L’école à Balan

En recoupant les données issues du questionnaire et des entretiens, et en nous appuyant sur le dépouillement des registres scolaires conservés à l’école de Balan, nous avons identifié 19 villageois de Kina passés par cette école, ce qui constitue la quasi-totalité des effectifs concernés 228 . Nous avons effectué un entretien de la série K avec 9 d’entre eux.

Ces 19 villageois scolarisés à Balan ont été recrutés en 1974, 1976 ou 1978, au sein des trois premières cohortes de l’école de Balan (le recrutement étant biennal). Ils sont nés entre 1965 et 1971. Parmi eux, deux filles seulement.

Dans les entretiens, les enquêtés de cette génération font état de difficultés spécifiques liées à la scolarisation à Balan. Les déplacements quotidiens, à pied ou à vélo, pour parcourir les trois kilomètres qui séparent les deux villages sont parfois évoqués. Le plus souvent, le problème mentionné est celui du repas de midi, pour lequel plusieurs solutions ont été trouvées par les villageois de Kina, la possibilité que les enfants soient nourris sur place étant exclue. Au début, le repas leur était apporté depuis Kina chaque midi. Puis, ceux qui ont pu disposer de bicyclettes rentraient chez eux. Dans l’ensemble, les enquêtés insistent surtout sur des problèmes généraux de l’école malienne à cette époque. Plusieurs enquêtés reviennent notamment sur les excès de la « ruralisation », pédagogie mise en place sous la dictature de Moussa Traoré, qu’ils décrivent comme ayant consisté à accomplir des tâches physiques (aller chercher du bois, de l’eau) au bénéfice des enseignants. Finalement, le fait d’avoir dû aller à l’école à Balan, qui est souvent mentionné au niveau de la collectivité comme un problème 229 , ne semble pas avoir pénalisé outre mesure ces premiers élèves.

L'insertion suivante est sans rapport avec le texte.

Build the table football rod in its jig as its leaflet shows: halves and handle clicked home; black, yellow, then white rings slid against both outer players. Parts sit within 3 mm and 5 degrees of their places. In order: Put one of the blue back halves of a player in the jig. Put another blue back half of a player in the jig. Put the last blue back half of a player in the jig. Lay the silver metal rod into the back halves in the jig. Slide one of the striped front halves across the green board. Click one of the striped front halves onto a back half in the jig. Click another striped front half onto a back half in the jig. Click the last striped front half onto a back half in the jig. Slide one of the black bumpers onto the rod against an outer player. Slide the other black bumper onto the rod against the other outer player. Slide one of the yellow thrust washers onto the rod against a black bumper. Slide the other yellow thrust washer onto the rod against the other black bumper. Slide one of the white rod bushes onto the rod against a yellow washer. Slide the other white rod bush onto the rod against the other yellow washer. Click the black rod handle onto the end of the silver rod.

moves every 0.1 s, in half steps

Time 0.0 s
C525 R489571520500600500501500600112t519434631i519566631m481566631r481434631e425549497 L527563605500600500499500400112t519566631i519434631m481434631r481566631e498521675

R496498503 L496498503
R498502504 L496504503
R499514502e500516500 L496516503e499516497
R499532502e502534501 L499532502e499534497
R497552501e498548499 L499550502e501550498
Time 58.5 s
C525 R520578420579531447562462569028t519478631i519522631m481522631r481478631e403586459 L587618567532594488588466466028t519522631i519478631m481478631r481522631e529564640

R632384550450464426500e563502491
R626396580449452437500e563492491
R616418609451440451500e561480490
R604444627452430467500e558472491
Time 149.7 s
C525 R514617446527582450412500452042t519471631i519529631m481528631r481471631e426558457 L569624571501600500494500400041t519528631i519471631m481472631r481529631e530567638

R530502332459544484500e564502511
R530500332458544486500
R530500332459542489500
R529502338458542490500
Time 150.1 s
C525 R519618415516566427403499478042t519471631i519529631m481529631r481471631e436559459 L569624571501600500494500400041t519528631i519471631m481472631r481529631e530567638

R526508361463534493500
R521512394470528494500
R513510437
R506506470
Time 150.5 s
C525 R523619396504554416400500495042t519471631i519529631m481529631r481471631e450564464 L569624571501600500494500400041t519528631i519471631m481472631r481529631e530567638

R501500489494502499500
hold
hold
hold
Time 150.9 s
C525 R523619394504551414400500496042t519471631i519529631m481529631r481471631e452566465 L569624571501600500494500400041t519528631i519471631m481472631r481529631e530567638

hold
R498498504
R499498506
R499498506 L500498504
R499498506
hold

Les entretiens font apparaître ces individus comme constituant le premier groupe de scolarisés, l’identification collective apparaissant ici pertinente, à la différence des deux premiers scolarisés du village. Leurs propos sont traversés de références aux autres scolarisés de la même promotion, ou aux autres scolarisés à Balan, ce qui permet d’identifier, pour ce groupe, l’émergence d’une conscience commune qui justifie l’usage du concept de génération au sens « historique ».

Notes
228.

Nous avons exclu les enfants de fonctionnaires résidant à Kina : deux enfants d’un moniteur agricole de la CMDT ; cinq enfants d’enseignants de l’école de Kina qui, arrivant en cours de scolarité, ont dû rejoindre l’école de Balan car les classes qui les concernaient n’étaient pas encore ouvertes à Kina. Par ailleurs, un homme et une femme ayant effectué quelques années de scolarité à Balan n’ont pu être identifiés avec précision (la femme a été mariée en dehors du village, quant au garçon nous ne savons s’il a quitté le village ou est décédé, aucune trace de lui n’apparaissant dans les réponses au questionnaire).

229.

Le fait de devoir à nouveau y envoyer des enfants, depuis l’ouverture d’un second cycle en 2003 à Balan, est également décrit comme quelque chose de très difficile.